Cette multifonctionnalité de l'espace se traduit par l'exemple du burgu (Echinochloa sp.) qui est pâturé en dehors de la saison des pluies, et qui se transforme en pêcheries tout au long de l'année, ou une partie, en raison de son inondation. En tant que zone humide, il est également susceptible d'être transformé en rizière. Dans les champs, on rencontre un temps pour la culture, un temps pour la pâture (sur les résidus de récolte et sur les arbres), sans oublier celui de la cueillette et de la coupe sur les arbres situés dans les champs. L'activité cynégétique est, quant à elle, transversale sur presque tous les espaces.

Les espaces sont utilisés simultanément ou diachroniquement par plusieurs types d'exploitants. Cette multifonctionnalité nous amène à dégager la notion d'espace-ressource que nous définissons à travers l'étroite union de la ressource avec son milieu physique. Ainsi, l'espace-ressource s'exprime dans la spatialisation géographique de la ressource, sa situation, sa place physique dans le géosystème. Il se présente le plus souvent de façon discontinue ou impermanente dans le temps et l'espace. A la différence de l'espace-sol qui est continu et permanent, l'espace-ressource dépend de l'existence et de la présence de la ressource.

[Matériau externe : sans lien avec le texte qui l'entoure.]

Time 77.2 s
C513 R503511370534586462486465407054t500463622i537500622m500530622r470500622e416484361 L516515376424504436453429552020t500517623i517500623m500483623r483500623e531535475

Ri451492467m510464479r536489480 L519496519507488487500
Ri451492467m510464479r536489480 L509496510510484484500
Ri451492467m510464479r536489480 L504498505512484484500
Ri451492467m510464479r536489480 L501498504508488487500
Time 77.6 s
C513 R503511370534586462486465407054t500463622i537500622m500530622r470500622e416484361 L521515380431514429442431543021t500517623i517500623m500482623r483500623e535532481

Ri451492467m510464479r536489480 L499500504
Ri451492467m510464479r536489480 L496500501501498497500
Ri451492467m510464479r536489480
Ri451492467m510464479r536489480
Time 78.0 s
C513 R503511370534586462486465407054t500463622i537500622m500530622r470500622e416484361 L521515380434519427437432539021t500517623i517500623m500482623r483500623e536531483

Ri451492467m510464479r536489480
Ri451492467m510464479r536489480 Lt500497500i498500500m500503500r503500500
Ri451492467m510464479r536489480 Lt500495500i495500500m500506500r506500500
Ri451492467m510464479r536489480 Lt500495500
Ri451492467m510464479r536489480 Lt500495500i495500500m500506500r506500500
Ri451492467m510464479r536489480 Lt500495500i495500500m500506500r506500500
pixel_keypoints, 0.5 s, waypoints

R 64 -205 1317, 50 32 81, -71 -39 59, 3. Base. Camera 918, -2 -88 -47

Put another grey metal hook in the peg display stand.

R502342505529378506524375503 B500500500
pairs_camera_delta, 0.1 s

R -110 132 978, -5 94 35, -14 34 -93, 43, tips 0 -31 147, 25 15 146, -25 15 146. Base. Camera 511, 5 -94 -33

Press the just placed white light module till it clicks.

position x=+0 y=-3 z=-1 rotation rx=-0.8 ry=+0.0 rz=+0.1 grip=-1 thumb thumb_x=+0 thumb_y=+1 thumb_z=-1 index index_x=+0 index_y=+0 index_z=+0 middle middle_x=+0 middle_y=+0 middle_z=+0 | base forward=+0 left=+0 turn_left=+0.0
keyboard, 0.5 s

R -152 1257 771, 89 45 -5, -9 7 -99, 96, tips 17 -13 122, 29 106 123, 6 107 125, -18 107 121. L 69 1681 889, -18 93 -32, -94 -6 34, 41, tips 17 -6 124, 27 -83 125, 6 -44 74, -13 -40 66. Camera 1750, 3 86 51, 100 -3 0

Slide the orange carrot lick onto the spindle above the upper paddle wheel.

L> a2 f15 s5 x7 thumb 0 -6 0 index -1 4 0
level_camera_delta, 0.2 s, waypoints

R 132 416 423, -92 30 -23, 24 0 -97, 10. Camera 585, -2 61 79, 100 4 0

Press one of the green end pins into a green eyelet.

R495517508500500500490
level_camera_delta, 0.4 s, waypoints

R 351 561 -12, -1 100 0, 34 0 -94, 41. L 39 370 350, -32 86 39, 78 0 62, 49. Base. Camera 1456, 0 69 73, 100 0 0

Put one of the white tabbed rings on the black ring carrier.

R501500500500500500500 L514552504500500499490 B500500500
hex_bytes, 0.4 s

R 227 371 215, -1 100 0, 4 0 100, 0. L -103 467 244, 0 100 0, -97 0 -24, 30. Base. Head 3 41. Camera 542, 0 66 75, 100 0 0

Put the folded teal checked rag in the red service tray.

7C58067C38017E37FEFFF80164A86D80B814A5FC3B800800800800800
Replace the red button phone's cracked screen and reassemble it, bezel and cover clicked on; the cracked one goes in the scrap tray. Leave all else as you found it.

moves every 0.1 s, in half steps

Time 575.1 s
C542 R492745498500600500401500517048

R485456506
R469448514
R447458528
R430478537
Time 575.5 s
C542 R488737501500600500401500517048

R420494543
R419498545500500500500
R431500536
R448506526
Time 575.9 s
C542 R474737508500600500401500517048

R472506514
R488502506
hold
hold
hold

Chaque type de ressource donne lieu à un type d'exploitation ou de prélèvement. Les usages du milieu se succèdent ou se superposent selon la ressource et l'espace concernés: la bourgoutière constitue un espace-ressource (de type pastoral) pour le pasteur, de la décrue à la crue, et en même temps un espace-ressource (de type halieutique) pour le pêcheur, ainsi qu'un espace de type cynégétique pour le chasseur. L'espace de culture est constitutif d'un espace-ressource simultanément agraire et forestier, puis après les récoltes ce même espace devient pastoral.

Tableau n°1: Un exemple de la multifonctionalité de l'espace

ESPACE-RESSOURCES

Pastoral

Cynégétique

Agricole

Forestier

Halieutique

ESPACES FONCIERS






Champs personnels

Champs lignagers

Champs Opération Riz Mopti

Champs beitel


Jachères personnelles

Jachères lignagères

Jachères beitel

Forêts lignagères (terres de réserves)

Forêts villageoises (beilel)


Mares lignagères






Mares beitel


Mares piscicoles


Prairies Hariima


Prairies inondées (burgu)

Terre salée (monde)

Couloirs de transhumance (burti) & gîtes d'étape (bille)

Pistes de transhumance (burti) & gîtes d'étape (bille)

Pistes de burgu (gumpi) & gîtes de nuit (waldamare)

Gués de traversé (napere)

Cours d'eau & Chenaux

Ce tableau montre comment les espaces pastoral, cynégétique, agricole, forestier et halieutique se superposent en recouvrant plus ou moins les mêmes espaces fonciers.